Live Migration of Instances. Will AWS ever support it?

 2016-03-03 /  548 words /  3 minutes

VMware’s vSphere is a virtualization platform which has wide adoption in the enterprise. vSphere vMotion is a feature which allows the live migration of virtual machines from one physical server to another. During ”live migration” the virtual machine is not stopped so software which was running, network connections which were open and storage operations which were in progress continue to run without interruption.

Amazon Web Services doesn’t currently support this feature, but will it ever?

The Over-Provisioning Scenario

One benefit of vSphere is the ability to over-provision virtual machines. The sum of the CPU and memory, network bandwidth and even storage allocated to the virtual machines on a single physical server could far exceed the actual amount of CPU, memory, network bandwidth and storage that exists on that server. This is great for organizations which typically use tiny amounts of a systems capacity. It allows a much greater density of virtual machines on a physical server but what happens if all those VMs suddenly need all the CPU, or all the memory that they’ve been allocated

Under this scenario, a feature of vSphere Virtual Center, the Dynamic Resource Scheduled (or DRS), will move virtual machines around a cluster of physical servers in order to balance the workload, and keeping the VMs running during this rebalancing is critical. Live migration is a must.

Amazon doesn’t over-provision. A physical server is partitioned and instances are allocated to the partitions. Every VMs gets the CPU, Memory, network bandwidth and storage that it has been promised. There is no need to support live migration in order to balance workloads across physical servers.

The High-Availability Scenario

Enterprise applications can have a very long lifetime, and often once they are written, they are rarely updated. Old software architectures often rely on expensive physical hardware for high availability, such as redundant power supplies and cooling equipment.

VMware vSphere is designed to support enterprise applications by providing capabilities like High Availability (which restarts a VM that fails) and Fault Tolerance (which runs an entire copy of a VM on another physical server).
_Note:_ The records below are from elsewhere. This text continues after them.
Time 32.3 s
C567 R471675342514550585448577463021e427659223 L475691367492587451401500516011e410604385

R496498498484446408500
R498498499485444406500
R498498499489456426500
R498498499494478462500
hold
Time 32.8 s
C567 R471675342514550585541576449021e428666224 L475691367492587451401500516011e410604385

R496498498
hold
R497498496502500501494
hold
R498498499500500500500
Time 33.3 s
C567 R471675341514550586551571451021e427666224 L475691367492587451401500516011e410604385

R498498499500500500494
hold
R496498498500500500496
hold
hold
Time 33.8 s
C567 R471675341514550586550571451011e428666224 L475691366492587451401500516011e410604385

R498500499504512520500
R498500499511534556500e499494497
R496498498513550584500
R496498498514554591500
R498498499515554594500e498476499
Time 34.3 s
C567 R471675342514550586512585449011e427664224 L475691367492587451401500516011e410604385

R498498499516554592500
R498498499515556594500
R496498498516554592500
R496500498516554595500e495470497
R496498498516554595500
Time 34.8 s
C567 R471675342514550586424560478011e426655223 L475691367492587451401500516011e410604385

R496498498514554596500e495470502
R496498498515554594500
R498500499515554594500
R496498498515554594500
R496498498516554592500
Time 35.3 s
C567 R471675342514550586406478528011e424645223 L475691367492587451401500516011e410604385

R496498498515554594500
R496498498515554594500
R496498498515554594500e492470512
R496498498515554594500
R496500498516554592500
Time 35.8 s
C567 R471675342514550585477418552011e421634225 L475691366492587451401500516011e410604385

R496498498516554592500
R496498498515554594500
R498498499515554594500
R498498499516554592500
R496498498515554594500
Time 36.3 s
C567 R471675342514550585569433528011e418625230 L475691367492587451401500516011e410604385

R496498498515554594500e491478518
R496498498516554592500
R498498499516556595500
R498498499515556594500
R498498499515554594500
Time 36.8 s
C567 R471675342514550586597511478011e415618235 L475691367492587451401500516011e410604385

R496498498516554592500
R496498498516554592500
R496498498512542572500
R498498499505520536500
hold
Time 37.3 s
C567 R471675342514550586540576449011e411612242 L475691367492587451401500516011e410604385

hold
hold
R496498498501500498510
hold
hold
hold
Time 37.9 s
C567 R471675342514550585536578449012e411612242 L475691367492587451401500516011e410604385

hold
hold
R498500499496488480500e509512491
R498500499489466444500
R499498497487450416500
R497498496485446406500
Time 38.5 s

The ability to live migrate VMs across physical servers is a part of the reliance on the underlying infrastructure to provide high availability.

More modern application architectures, such as microservices, intrinsically support high availability because they typically run active/active in a highly distributed system. Amazon steers organizations towards this approach by providing AutoScaling groups which can span Availability Zones. If a physical server at an Amazon datacenter fails, it is up to the user to ensure that another in a different Availability Zone is able to pick up the load. The Amazon EC2 Service Level Agreement provided by Amazon is based on this approach and states that it is not liable for outages “(v) that result from failures of individual instances or volumes not attributable to Region Unavailability;”

At Re:Invent 2015 though, Amazon seemed to be more focussed on the enterprise than ever before, rolling out features like AWS Import/Export Snowball and AWS Database Migration Service designed for organizations that weren’t born in the cloud. A live migration tool would certainly help such organizations to run their legacy applications in the cloud.

Based on these arguments, I don’t see that Amazon really needs to support a live migration feature, but it might want to!